When entropy is implicit or slowly varying, the flow is determined primarily by the structural potential $\mathcal F(X)$, and the dynamics reduce to an autonomous ODE on $X$.
% --------------------------------------------------
\subsection{Quadratic and Quartic Generators}
% --------------------------------------------------
Decomposing the free energy into quadratic and quartic components,
\[
\mathcal F(X) = \mathcal F_2(X) + \mathcal F_4(X) + \cdots,
\]
yields a corresponding decomposition of the vector field:
\[
\dot X = \lambda_{\mathrm{lin}}(X) + \lambda_{\mathrm{int}}(X).
\]
The quadratic term
\[
\mathcal F_2(X) = \mathrm{Tr}(XWX^\*)
\]
generates a linear flow
\[
\lambda_{\mathrm{lin}}(X) = XW,
\]
corresponding to continuous-depth linear mixing.
The quartic interaction
\[
\mathcal F_4(X) =
\sum_{i,j}\mathrm{Tr}(XW_iX^\*XW_jX^\*)
\]
generates a nonlinear vector field
\[
\lambda_{\mathrm{int}}(X) \sim X(X^\*X),
\]
which is the continuous-time analogue of self-attention.
% --------------------------------------------------
\subsection{Euler Discretization and Residual Networks}
% --------------------------------------------------
Discretizing the RSVP flow via a forward Euler scheme with step size $\Delta t$ yields
\[
X_{k+1} = X_k + \Delta t\,\lambda(X_k),
\]
which is precisely the residual update form used in deep residual networks and Transformers.
In this interpretation:
\begin{itemize}
\item the depth index corresponds to discretized time,
\item residual connections implement numerical integration,
\item stability properties correspond to step-size and generator structure.
\end{itemize}
Thus, Transformer layers may be understood as discrete samples of an underlying RSVP flow.
% --------------------------------------------------
\subsection{Operator Splitting and Layer Structure}
% --------------------------------------------------
In practice, Transformer architectures separate attention and feedforward components into distinct sublayers.

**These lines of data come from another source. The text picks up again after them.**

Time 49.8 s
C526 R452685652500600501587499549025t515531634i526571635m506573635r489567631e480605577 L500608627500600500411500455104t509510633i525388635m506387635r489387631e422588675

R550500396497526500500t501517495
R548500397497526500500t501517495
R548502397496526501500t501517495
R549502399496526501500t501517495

In the ODE framework, this corresponds to operator splitting of the total generator:
\[
\lambda = \lambda_{\mathrm{lin}} + \lambda_{\mathrm{int}}.
\]
A split-step integration scheme alternates between:
\[
\dot X = \lambda_{\mathrm{lin}}(X),
\qquad
\dot X = \lambda_{\mathrm{int}}(X),
\]
over small time intervals. When the generators commute or weakly fail to commute, this splitting converges to the same continuous flow in the infinite-depth limit.
This explains why different Transformer layer orderings exhibit similar asymptotic behavior.
% --------------------------------------------------
\subsection{Normalization as Flow Regularization}
% --------------------------------------------------
Normalization operations such as layer normalization and softmax do not correspond to additional generators in the RSVP sense. Instead, they regulate the trajectory of the ODE by:
\begin{itemize}
\item constraining the effective state space,
\item stabilizing numerical integration,
\item enforcing entropy or scale constraints.
\end{itemize}
In the continuous-time limit, these operations act as geometric or entropic regularizers rather than as independent dynamical forces.
% --------------------------------------------------
\subsection{Interpretation of Depth and Expressivity}
% --------------------------------------------------
From the ODE viewpoint, increased depth corresponds to longer integration time rather than to the accumulation of distinct transformations. Expressivity arises from the nonlinear interaction term $\lambda_{\mathrm{int}}$, while depth controls how fully the system explores the relational energy landscape.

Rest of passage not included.